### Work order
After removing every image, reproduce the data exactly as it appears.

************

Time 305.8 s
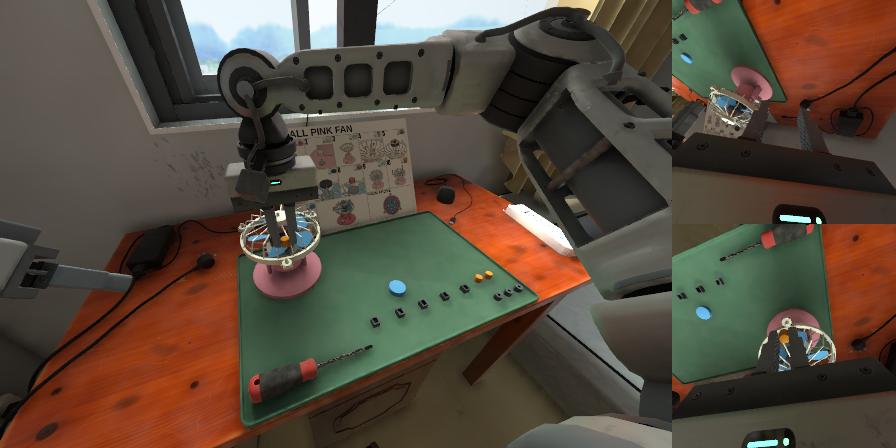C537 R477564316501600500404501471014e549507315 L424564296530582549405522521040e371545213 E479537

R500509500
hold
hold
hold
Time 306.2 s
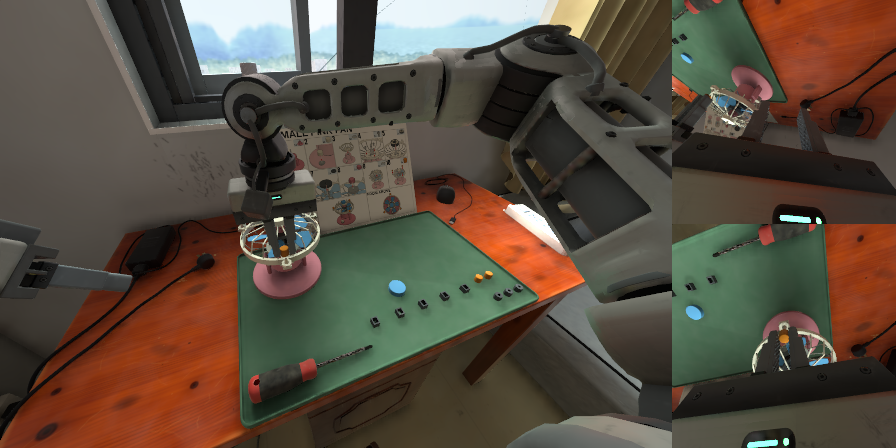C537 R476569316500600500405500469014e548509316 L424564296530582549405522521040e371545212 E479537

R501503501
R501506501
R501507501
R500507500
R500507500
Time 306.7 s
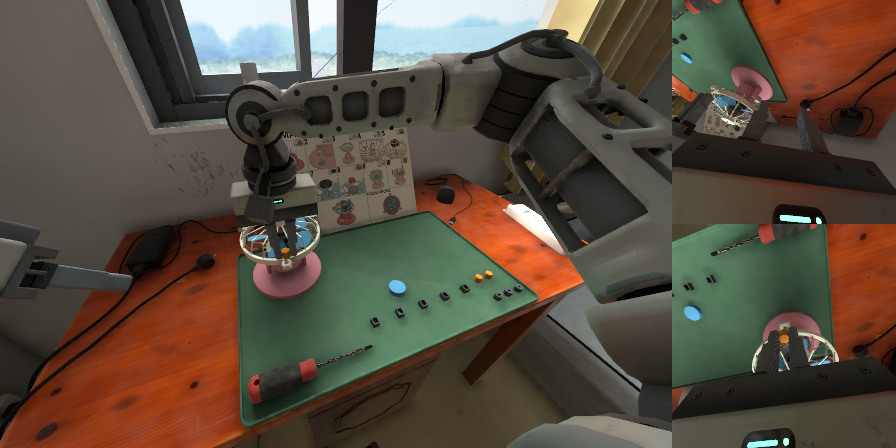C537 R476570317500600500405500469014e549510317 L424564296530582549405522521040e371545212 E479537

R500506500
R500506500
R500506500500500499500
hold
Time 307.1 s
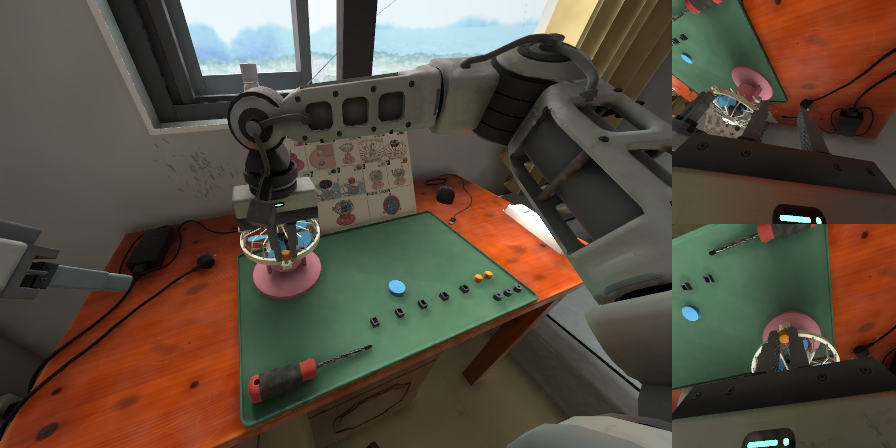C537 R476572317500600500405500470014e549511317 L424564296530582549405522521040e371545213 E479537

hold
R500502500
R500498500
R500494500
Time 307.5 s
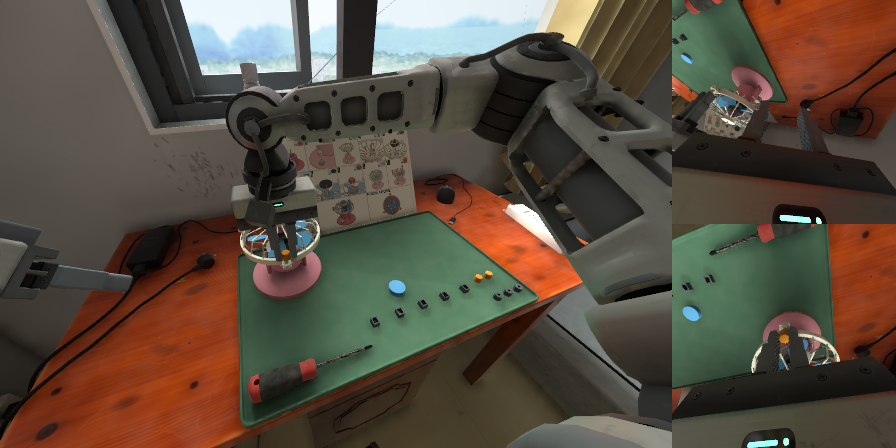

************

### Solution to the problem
Time 305.8 s
C537 R477564316501600500404501471014e549507315 L424564296530582549405522521040e371545213 E479537

R500509500
hold
hold
hold
Time 306.2 s
C537 R476569316500600500405500469014e548509316 L424564296530582549405522521040e371545212 E479537

R501503501
R501506501
R501507501
R500507500
R500507500
Time 306.7 s
C537 R476570317500600500405500469014e549510317 L424564296530582549405522521040e371545212 E479537

R500506500
R500506500
R500506500500500499500
hold
Time 307.1 s
C537 R476572317500600500405500470014e549511317 L424564296530582549405522521040e371545213 E479537

hold
R500502500
R500498500
R500494500
Time 307.5 s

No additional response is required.